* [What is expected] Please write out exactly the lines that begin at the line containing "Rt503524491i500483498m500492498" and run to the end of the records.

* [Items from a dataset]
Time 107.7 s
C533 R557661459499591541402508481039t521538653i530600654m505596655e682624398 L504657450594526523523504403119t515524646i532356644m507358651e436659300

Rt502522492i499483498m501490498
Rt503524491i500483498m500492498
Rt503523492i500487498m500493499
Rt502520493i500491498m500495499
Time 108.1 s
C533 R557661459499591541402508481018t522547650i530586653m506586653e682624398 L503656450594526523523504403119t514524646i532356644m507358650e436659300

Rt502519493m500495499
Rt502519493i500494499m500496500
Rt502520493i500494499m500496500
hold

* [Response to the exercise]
Rt503524491i500483498m500492498
Rt503523492i500487498m500493499
Rt502520493i500491498m500495499
Time 108.1 s
C533 R557661459499591541402508481018t522547650i530586653m506586653e682624398 L503656450594526523523504403119t514524646i532356644m507358650e436659300

Rt502519493m500495499
Rt502519493i500494499m500496500
Rt502520493i500494499m500496500
hold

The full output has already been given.